“I Went In With My Hands Up” by Caleb Barber


Caleb Barber

I WENT IN WITH MY HANDS UP

     “Sweet Jesus as morning the queenly women of our youth!
     The monumental creatures of our summer lust!”
          –Thomas McGrath, “Letter to an Imaginary Friend”

It was a little like that pregnant black heifer
stuck in the aluminum feeder-box sized specifically for calves
–jackknifed, full of muesli and seed, her head turned out
toward the snowy morning.

Me and that 80-year-old Irishman had to lift it,
the several hundred pounds of green metal, knowing,
with our elbows hefted above our divergent hairlines
and our ankles foundered in thick pasture mud, we would be totally exposed.

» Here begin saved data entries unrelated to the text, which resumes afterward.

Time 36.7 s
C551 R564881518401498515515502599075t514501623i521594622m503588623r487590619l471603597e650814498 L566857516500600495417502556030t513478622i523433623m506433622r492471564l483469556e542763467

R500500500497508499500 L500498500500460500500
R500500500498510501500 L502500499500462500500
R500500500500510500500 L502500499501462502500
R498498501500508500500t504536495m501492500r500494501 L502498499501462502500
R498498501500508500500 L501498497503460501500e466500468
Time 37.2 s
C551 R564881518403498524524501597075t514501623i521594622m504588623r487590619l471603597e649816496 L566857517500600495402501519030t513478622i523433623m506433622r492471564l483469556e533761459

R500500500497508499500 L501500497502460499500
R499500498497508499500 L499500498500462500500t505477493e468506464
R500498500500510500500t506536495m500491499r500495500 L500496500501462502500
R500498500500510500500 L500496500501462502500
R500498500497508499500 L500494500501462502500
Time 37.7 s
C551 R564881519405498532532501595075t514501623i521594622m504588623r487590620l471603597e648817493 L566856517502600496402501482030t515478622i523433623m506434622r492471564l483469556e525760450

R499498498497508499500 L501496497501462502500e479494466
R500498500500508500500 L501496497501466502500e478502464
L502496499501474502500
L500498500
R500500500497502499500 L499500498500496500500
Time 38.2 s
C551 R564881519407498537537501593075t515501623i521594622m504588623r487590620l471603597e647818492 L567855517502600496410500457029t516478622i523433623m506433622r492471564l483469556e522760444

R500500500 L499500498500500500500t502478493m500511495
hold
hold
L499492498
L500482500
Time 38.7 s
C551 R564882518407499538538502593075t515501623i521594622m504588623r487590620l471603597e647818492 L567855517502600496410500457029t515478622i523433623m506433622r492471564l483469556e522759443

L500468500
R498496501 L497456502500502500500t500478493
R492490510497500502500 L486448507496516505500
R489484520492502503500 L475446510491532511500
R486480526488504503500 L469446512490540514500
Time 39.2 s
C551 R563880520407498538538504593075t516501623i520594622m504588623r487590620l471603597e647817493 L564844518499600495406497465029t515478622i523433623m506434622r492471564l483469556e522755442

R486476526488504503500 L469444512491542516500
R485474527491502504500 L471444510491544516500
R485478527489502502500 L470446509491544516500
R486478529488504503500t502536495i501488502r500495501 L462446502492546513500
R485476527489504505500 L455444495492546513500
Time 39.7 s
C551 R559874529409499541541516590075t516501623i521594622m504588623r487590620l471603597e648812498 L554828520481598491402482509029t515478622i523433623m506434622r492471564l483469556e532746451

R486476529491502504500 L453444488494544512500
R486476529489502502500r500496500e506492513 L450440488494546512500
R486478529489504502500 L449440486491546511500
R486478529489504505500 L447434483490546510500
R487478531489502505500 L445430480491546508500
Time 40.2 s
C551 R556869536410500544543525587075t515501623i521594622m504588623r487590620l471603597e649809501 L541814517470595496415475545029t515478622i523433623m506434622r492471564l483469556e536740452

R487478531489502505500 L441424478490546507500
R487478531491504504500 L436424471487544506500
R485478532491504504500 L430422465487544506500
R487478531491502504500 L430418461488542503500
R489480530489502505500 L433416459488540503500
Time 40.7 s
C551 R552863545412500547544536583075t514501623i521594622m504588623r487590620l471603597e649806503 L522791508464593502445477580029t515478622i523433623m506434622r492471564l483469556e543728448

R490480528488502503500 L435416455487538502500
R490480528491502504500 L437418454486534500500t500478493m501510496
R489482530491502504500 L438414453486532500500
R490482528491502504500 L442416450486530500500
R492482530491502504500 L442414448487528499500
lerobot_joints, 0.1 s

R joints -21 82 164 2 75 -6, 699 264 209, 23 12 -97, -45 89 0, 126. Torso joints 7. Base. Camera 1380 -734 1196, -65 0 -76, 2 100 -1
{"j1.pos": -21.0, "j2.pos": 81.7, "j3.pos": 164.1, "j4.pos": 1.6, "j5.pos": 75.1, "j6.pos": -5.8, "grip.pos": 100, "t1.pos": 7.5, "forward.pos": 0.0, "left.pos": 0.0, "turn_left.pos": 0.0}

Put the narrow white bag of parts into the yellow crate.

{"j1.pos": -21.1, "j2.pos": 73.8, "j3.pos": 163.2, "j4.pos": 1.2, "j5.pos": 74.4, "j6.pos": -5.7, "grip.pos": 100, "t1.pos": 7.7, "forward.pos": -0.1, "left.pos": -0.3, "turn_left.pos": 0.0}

And she’d be coming out in a hurry, big and taut around the middle.
Us just hoping she wouldn’t lose her calf in the fuss.

It was a little like that. Stopping by that girl’s house
the other night. Except without the help. And this doesn’t come out right.
I would never be so pigheaded as to compare a woman to a cow.
Just to compare the parameters using the inconsequential vessel of simile.

I didn’t even know what horns that heifer bore.
What spawn might be brewing within her black belly.
But it had to be done. She had to be turned loose. I kept my legs.
And one doesn’t count as a stampede.